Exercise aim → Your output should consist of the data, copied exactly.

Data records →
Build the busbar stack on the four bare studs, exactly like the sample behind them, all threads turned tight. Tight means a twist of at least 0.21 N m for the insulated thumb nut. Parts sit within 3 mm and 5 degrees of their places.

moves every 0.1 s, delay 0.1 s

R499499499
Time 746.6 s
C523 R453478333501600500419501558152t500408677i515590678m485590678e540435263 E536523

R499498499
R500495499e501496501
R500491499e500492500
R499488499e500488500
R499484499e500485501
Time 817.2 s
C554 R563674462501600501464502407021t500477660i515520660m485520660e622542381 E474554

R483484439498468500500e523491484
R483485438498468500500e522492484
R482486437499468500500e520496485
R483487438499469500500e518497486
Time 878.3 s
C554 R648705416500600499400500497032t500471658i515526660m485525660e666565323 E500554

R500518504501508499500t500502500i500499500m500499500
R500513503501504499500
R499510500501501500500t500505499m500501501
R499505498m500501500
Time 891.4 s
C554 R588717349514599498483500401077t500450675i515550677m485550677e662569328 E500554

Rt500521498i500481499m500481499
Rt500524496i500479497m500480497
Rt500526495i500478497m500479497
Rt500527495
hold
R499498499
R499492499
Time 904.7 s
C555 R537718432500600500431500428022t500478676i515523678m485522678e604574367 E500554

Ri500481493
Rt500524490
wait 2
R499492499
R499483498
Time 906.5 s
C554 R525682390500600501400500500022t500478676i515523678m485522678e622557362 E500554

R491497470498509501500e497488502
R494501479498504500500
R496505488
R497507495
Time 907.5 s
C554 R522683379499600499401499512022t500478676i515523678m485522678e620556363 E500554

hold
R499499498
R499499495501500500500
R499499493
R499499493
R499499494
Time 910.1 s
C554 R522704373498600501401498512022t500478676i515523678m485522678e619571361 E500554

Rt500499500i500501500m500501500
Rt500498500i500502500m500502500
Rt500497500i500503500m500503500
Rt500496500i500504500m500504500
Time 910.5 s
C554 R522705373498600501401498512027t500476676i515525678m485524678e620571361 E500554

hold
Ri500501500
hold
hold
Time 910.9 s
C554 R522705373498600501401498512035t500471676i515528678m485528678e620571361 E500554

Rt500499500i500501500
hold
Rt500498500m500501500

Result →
Build the busbar stack on the four bare studs, exactly like the sample behind them, all threads turned tight. Tight means a twist of at least 0.21 N m for the insulated thumb nut. Parts sit within 3 mm and 5 degrees of their places.

moves every 0.1 s, delay 0.1 s

R499499499
Time 746.6 s
C523 R453478333501600500419501558152t500408677i515590678m485590678e540435263 E536523

R499498499
R500495499e501496501
R500491499e500492500
R499488499e500488500
R499484499e500485501
Time 817.2 s
C554 R563674462501600501464502407021t500477660i515520660m485520660e622542381 E474554

R483484439498468500500e523491484
R483485438498468500500e522492484
R482486437499468500500e520496485
R483487438499469500500e518497486
Time 878.3 s
C554 R648705416500600499400500497032t500471658i515526660m485525660e666565323 E500554

R500518504501508499500t500502500i500499500m500499500
R500513503501504499500
R499510500501501500500t500505499m500501501
R499505498m500501500
Time 891.4 s
C554 R588717349514599498483500401077t500450675i515550677m485550677e662569328 E500554

Rt500521498i500481499m500481499
Rt500524496i500479497m500480497
Rt500526495i500478497m500479497
Rt500527495
hold
R499498499
R499492499
Time 904.7 s
C555 R537718432500600500431500428022t500478676i515523678m485522678e604574367 E500554

Ri500481493
Rt500524490
wait 2
R499492499
R499483498
Time 906.5 s
C554 R525682390500600501400500500022t500478676i515523678m485522678e622557362 E500554

R491497470498509501500e497488502
R494501479498504500500
R496505488
R497507495
Time 907.5 s
C554 R522683379499600499401499512022t500478676i515523678m485522678e620556363 E500554

hold
R499499498
R499499495501500500500
R499499493
R499499493
R499499494
Time 910.1 s
C554 R522704373498600501401498512022t500478676i515523678m485522678e619571361 E500554

Rt500499500i500501500m500501500
Rt500498500i500502500m500502500
Rt500497500i500503500m500503500
Rt500496500i500504500m500504500
Time 910.5 s
C554 R522705373498600501401498512027t500476676i515525678m485524678e620571361 E500554

hold
Ri500501500
hold
hold
Time 910.9 s
C554 R522705373498600501401498512035t500471676i515528678m485528678e620571361 E500554

Rt500499500i500501500
hold
Rt500498500m500501500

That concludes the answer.